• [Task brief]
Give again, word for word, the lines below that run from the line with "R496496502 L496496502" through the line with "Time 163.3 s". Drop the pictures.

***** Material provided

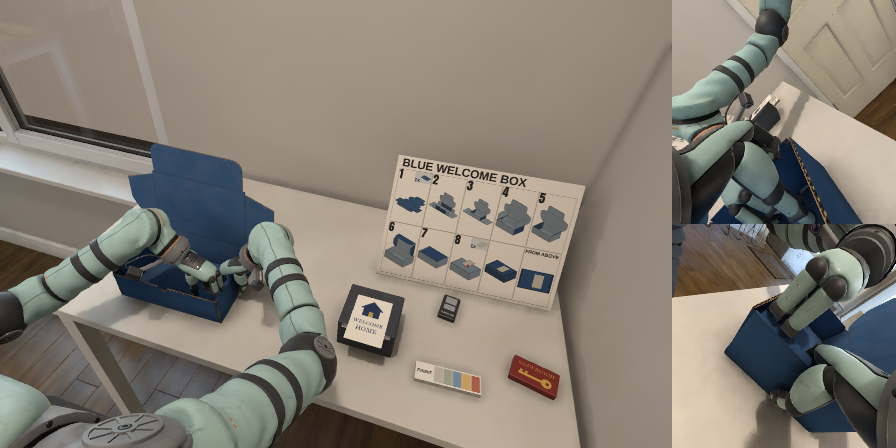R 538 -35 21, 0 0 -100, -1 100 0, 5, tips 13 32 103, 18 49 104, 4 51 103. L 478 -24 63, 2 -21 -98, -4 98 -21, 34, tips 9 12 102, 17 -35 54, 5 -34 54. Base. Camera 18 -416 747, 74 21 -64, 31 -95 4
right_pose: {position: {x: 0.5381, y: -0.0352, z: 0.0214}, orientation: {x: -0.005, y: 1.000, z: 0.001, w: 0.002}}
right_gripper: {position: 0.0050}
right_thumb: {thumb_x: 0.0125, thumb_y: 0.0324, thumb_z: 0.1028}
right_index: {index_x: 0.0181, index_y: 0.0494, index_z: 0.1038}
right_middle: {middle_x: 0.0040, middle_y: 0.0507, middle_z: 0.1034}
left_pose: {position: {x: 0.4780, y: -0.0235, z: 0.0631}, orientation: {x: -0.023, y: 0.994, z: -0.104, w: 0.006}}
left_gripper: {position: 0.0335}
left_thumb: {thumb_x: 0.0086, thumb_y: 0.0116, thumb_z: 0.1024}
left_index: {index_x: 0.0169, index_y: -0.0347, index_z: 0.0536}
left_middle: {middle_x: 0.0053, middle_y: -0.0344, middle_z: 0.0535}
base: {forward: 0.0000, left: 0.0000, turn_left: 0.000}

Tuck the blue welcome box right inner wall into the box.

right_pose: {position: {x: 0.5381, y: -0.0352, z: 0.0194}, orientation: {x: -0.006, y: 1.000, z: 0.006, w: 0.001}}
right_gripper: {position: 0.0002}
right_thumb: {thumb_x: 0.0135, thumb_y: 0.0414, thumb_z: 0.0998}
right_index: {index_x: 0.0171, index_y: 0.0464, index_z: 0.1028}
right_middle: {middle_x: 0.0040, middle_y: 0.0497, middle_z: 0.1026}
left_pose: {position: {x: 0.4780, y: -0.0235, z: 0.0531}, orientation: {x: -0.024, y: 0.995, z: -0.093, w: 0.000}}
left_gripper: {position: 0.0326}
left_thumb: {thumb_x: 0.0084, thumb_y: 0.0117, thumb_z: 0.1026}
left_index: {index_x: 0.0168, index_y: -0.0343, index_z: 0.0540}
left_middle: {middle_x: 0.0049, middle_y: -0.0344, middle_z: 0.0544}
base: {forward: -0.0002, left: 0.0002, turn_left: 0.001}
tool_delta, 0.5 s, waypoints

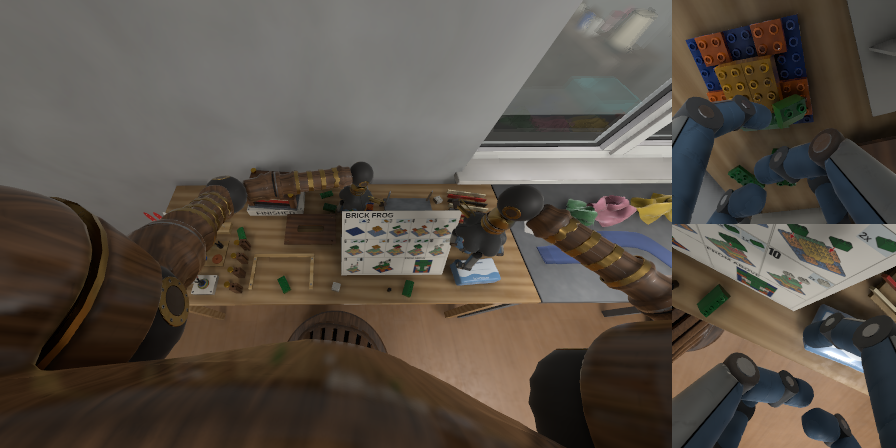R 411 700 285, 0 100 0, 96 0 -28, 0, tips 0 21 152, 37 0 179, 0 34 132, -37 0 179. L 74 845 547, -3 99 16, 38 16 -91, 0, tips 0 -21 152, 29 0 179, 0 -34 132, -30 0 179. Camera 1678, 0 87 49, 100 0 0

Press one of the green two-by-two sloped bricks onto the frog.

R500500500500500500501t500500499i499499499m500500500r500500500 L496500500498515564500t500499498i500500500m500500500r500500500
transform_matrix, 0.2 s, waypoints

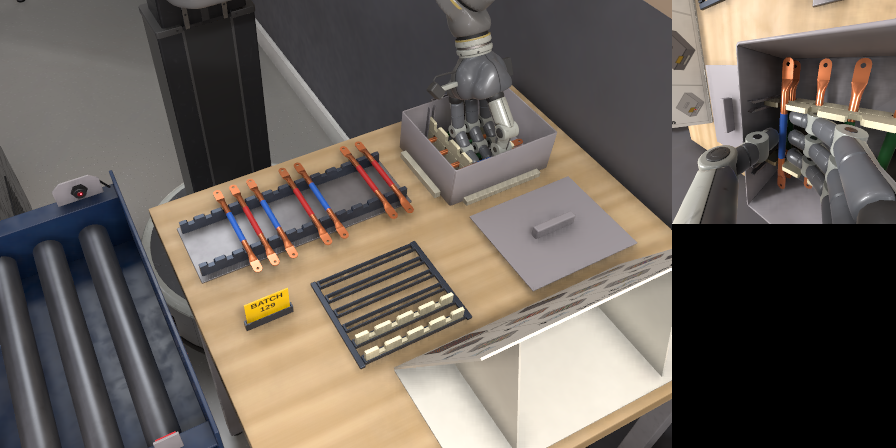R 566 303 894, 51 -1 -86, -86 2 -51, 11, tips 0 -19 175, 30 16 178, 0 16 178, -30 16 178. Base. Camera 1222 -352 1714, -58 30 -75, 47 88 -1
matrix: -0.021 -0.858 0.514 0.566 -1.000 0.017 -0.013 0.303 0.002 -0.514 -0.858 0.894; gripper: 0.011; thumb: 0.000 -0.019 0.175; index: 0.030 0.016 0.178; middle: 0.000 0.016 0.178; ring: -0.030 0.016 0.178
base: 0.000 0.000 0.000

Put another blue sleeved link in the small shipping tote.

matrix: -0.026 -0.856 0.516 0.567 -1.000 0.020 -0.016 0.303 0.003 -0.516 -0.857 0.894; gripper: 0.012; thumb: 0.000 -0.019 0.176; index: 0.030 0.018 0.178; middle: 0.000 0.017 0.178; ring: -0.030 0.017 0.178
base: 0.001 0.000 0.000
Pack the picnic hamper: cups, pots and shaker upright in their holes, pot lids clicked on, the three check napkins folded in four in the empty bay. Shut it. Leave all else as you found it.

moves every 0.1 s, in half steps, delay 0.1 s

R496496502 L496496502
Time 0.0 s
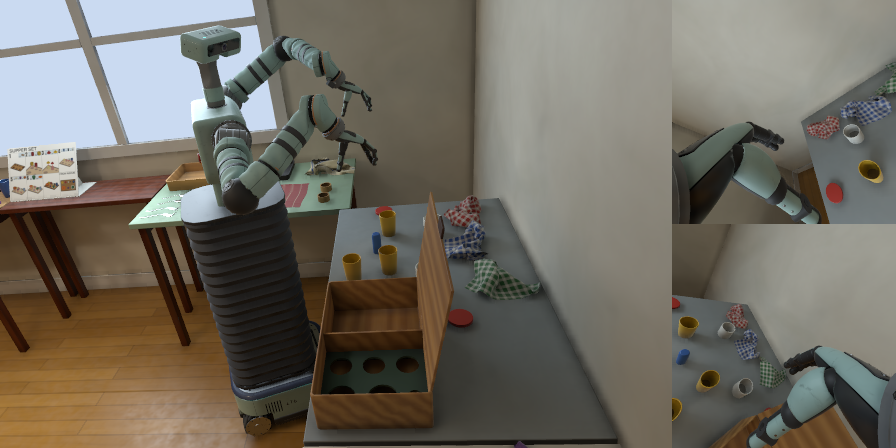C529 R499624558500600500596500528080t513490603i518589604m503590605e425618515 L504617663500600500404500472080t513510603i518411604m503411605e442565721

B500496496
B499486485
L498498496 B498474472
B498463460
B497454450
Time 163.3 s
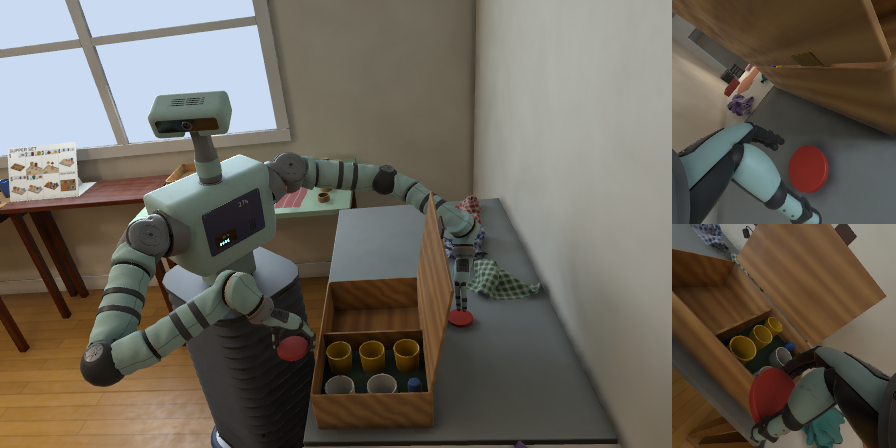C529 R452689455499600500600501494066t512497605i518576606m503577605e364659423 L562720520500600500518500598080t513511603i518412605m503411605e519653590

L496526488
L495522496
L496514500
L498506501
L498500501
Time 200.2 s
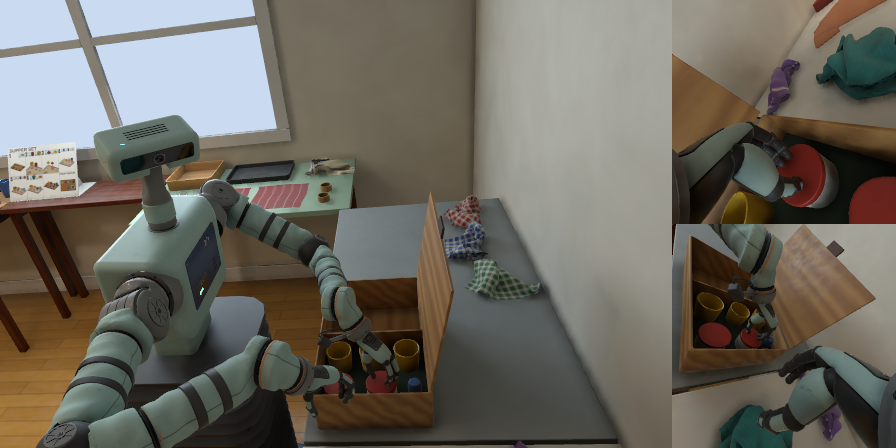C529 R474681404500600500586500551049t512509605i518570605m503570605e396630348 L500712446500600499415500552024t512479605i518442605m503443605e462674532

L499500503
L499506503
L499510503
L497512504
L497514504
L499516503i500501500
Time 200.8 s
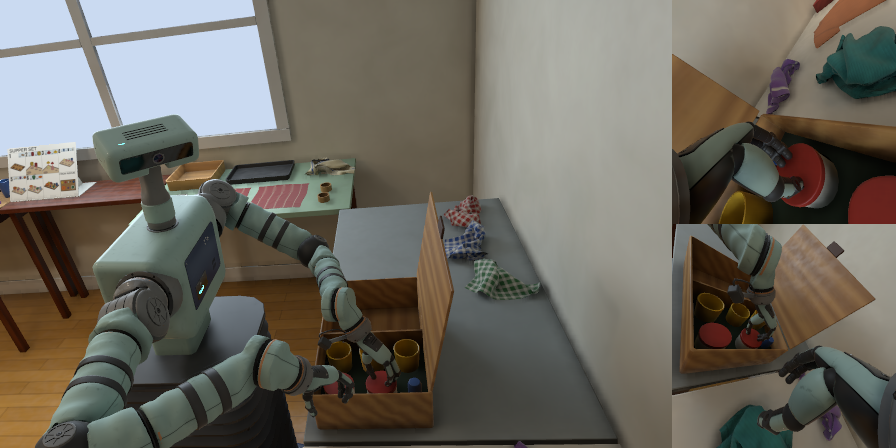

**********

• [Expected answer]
R496496502 L496496502
Time 0.0 s
C529 R499624558500600500596500528080t513490603i518589604m503590605e425618515 L504617663500600500404500472080t513510603i518411604m503411605e442565721

B500496496
B499486485
L498498496 B498474472
B498463460
B497454450
Time 163.3 s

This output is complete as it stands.